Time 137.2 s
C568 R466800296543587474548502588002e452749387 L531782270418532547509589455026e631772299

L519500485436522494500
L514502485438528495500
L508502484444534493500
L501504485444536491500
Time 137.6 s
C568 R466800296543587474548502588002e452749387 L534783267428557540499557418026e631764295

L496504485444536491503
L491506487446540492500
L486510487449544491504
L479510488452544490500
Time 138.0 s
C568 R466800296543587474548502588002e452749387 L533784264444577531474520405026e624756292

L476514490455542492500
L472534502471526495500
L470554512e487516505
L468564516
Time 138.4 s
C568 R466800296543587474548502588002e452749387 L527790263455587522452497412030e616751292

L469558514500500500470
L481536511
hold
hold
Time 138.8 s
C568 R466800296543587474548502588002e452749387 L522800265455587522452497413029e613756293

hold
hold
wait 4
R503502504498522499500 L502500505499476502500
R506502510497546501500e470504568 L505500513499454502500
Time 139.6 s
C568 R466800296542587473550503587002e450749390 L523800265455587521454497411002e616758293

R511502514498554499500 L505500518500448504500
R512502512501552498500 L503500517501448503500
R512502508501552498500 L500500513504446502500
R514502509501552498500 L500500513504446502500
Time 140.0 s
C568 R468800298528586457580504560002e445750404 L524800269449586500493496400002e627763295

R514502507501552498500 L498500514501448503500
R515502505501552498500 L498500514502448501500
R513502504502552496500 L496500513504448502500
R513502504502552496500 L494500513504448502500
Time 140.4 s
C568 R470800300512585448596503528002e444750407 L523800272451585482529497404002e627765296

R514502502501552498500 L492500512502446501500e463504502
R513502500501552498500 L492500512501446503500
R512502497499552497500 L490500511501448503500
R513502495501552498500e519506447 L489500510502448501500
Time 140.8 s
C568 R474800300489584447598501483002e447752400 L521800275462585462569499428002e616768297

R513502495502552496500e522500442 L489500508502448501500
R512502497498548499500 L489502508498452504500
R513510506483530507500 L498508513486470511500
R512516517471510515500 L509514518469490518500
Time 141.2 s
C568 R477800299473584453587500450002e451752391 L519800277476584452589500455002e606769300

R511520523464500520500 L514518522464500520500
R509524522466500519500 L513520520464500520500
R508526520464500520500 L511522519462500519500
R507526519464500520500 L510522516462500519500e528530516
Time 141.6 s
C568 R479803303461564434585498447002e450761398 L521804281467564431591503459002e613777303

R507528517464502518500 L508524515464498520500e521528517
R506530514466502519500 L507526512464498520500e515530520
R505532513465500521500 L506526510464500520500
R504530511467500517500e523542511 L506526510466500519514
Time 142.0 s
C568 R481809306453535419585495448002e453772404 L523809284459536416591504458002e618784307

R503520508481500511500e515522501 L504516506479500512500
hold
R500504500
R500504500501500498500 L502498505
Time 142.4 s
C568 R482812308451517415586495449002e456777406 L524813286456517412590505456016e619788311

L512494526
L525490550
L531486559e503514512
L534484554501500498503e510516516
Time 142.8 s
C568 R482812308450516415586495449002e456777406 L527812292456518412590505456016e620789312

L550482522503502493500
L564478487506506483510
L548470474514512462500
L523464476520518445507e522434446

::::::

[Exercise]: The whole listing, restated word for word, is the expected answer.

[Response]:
Time 137.2 s
C568 R466800296543587474548502588002e452749387 L531782270418532547509589455026e631772299

L519500485436522494500
L514502485438528495500
L508502484444534493500
L501504485444536491500
Time 137.6 s
C568 R466800296543587474548502588002e452749387 L534783267428557540499557418026e631764295

L496504485444536491503
L491506487446540492500
L486510487449544491504
L479510488452544490500
Time 138.0 s
C568 R466800296543587474548502588002e452749387 L533784264444577531474520405026e624756292

L476514490455542492500
L472534502471526495500
L470554512e487516505
L468564516
Time 138.4 s
C568 R466800296543587474548502588002e452749387 L527790263455587522452497412030e616751292

L469558514500500500470
L481536511
hold
hold
Time 138.8 s
C568 R466800296543587474548502588002e452749387 L522800265455587522452497413029e613756293

hold
hold
wait 4
R503502504498522499500 L502500505499476502500
R506502510497546501500e470504568 L505500513499454502500
Time 139.6 s
C568 R466800296542587473550503587002e450749390 L523800265455587521454497411002e616758293

R511502514498554499500 L505500518500448504500
R512502512501552498500 L503500517501448503500
R512502508501552498500 L500500513504446502500
R514502509501552498500 L500500513504446502500
Time 140.0 s
C568 R468800298528586457580504560002e445750404 L524800269449586500493496400002e627763295

R514502507501552498500 L498500514501448503500
R515502505501552498500 L498500514502448501500
R513502504502552496500 L496500513504448502500
R513502504502552496500 L494500513504448502500
Time 140.4 s
C568 R470800300512585448596503528002e444750407 L523800272451585482529497404002e627765296

R514502502501552498500 L492500512502446501500e463504502
R513502500501552498500 L492500512501446503500
R512502497499552497500 L490500511501448503500
R513502495501552498500e519506447 L489500510502448501500
Time 140.8 s
C568 R474800300489584447598501483002e447752400 L521800275462585462569499428002e616768297

R513502495502552496500e522500442 L489500508502448501500
R512502497498548499500 L489502508498452504500
R513510506483530507500 L498508513486470511500
R512516517471510515500 L509514518469490518500
Time 141.2 s
C568 R477800299473584453587500450002e451752391 L519800277476584452589500455002e606769300

R511520523464500520500 L514518522464500520500
R509524522466500519500 L513520520464500520500
R508526520464500520500 L511522519462500519500
R507526519464500520500 L510522516462500519500e528530516
Time 141.6 s
C568 R479803303461564434585498447002e450761398 L521804281467564431591503459002e613777303

R507528517464502518500 L508524515464498520500e521528517
R506530514466502519500 L507526512464498520500e515530520
R505532513465500521500 L506526510464500520500
R504530511467500517500e523542511 L506526510466500519514
Time 142.0 s
C568 R481809306453535419585495448002e453772404 L523809284459536416591504458002e618784307

R503520508481500511500e515522501 L504516506479500512500
hold
R500504500
R500504500501500498500 L502498505
Time 142.4 s
C568 R482812308451517415586495449002e456777406 L524813286456517412590505456016e619788311

L512494526
L525490550
L531486559e503514512
L534484554501500498503e510516516
Time 142.8 s
C568 R482812308450516415586495449002e456777406 L527812292456518412590505456016e620789312

L550482522503502493500
L564478487506506483510
L548470474514512462500
L523464476520518445507e522434446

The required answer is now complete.